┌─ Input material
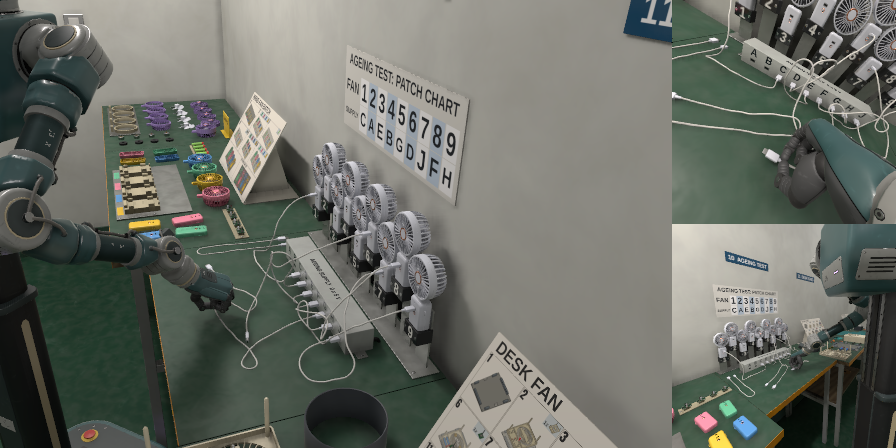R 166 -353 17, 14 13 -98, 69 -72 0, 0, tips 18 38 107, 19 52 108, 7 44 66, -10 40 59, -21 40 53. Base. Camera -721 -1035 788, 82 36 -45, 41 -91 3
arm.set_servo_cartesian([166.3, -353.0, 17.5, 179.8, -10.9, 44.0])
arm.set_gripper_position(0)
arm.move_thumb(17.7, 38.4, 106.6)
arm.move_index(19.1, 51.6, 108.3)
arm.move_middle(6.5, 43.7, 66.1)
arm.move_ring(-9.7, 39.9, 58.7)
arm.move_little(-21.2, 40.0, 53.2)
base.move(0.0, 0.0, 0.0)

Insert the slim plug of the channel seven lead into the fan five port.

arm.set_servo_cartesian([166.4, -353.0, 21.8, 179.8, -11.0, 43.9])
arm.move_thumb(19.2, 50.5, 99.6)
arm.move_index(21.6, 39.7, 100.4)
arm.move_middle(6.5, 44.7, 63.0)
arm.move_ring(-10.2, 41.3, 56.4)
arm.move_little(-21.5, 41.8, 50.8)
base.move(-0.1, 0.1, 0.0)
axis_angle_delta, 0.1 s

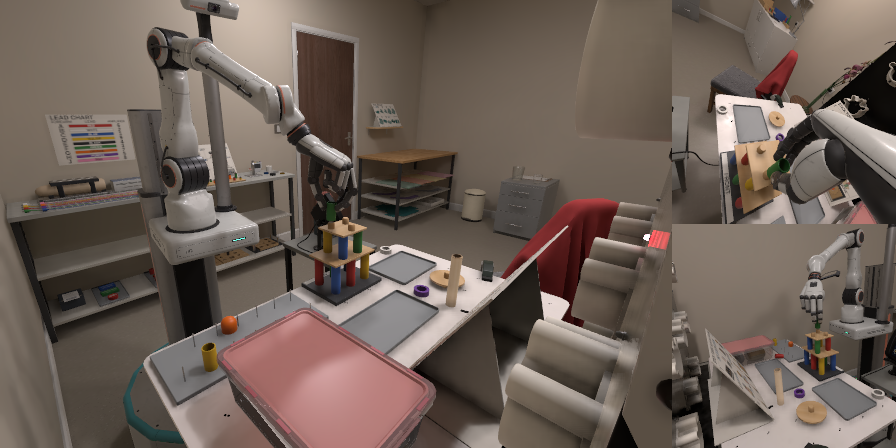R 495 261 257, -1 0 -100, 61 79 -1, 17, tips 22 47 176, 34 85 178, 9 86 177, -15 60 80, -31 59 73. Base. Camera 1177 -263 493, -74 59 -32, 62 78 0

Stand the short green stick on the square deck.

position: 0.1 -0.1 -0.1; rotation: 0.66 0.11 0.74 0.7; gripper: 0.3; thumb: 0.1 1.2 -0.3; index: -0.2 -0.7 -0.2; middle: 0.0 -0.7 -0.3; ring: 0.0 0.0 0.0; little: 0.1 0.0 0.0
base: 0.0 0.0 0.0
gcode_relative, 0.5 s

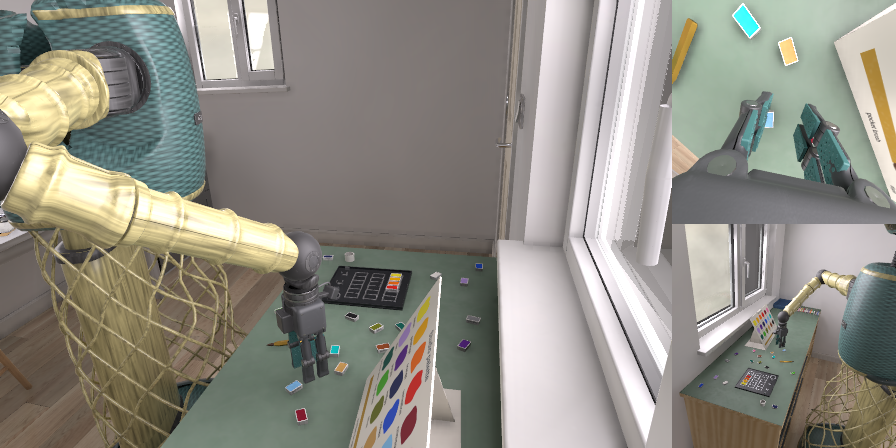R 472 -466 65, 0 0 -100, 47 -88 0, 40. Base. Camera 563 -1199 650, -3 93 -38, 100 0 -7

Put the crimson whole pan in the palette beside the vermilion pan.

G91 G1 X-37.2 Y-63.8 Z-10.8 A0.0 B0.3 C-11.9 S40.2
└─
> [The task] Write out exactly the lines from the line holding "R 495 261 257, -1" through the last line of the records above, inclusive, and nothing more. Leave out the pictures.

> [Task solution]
R 495 261 257, -1 0 -100, 61 79 -1, 17, tips 22 47 176, 34 85 178, 9 86 177, -15 60 80, -31 59 73. Base. Camera 1177 -263 493, -74 59 -32, 62 78 0

Stand the short green stick on the square deck.

position: 0.1 -0.1 -0.1; rotation: 0.66 0.11 0.74 0.7; gripper: 0.3; thumb: 0.1 1.2 -0.3; index: -0.2 -0.7 -0.2; middle: 0.0 -0.7 -0.3; ring: 0.0 0.0 0.0; little: 0.1 0.0 0.0
base: 0.0 0.0 0.0
gcode_relative, 0.5 s

R 472 -466 65, 0 0 -100, 47 -88 0, 40. Base. Camera 563 -1199 650, -3 93 -38, 100 0 -7

Put the crimson whole pan in the palette beside the vermilion pan.

G91 G1 X-37.2 Y-63.8 Z-10.8 A0.0 B0.3 C-11.9 S40.2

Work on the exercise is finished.